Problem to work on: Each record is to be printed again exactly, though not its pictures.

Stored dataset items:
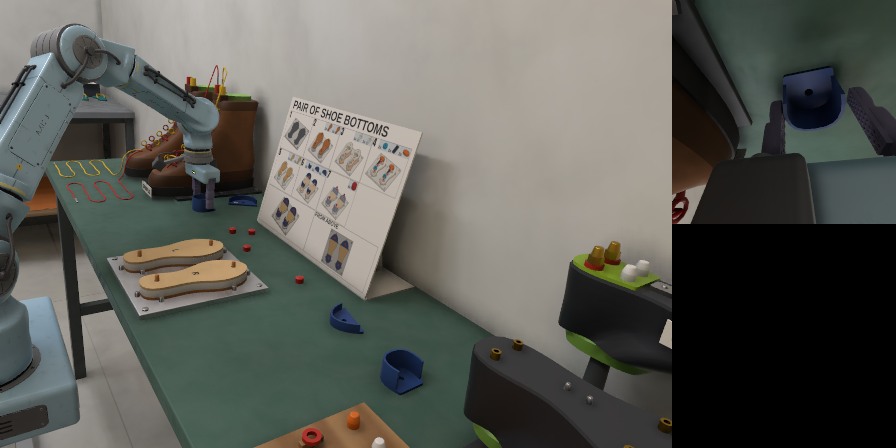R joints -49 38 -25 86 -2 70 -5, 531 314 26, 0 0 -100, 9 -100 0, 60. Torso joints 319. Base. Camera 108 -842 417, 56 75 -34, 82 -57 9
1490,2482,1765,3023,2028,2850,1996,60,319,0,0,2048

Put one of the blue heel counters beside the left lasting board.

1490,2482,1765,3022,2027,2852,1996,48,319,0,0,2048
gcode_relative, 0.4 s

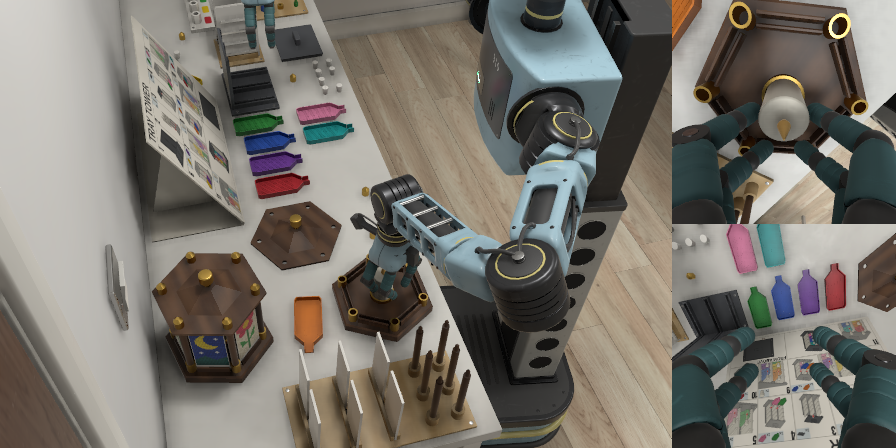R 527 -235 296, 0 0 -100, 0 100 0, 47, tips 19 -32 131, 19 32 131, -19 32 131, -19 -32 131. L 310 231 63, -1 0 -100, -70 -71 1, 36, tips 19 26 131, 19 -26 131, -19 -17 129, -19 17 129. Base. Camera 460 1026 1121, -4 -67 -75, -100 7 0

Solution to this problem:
R joints -49 38 -25 86 -2 70 -5, 531 314 26, 0 0 -100, 9 -100 0, 60. Torso joints 319. Base. Camera 108 -842 417, 56 75 -34, 82 -57 9
1490,2482,1765,3023,2028,2850,1996,60,319,0,0,2048

Put one of the blue heel counters beside the left lasting board.

1490,2482,1765,3022,2027,2852,1996,48,319,0,0,2048
gcode_relative, 0.4 s

R 527 -235 296, 0 0 -100, 0 100 0, 47, tips 19 -32 131, 19 32 131, -19 32 131, -19 -32 131. L 310 231 63, -1 0 -100, -70 -71 1, 36, tips 19 26 131, 19 -26 131, -19 -17 129, -19 17 129. Base. Camera 460 1026 1121, -4 -67 -75, -100 7 0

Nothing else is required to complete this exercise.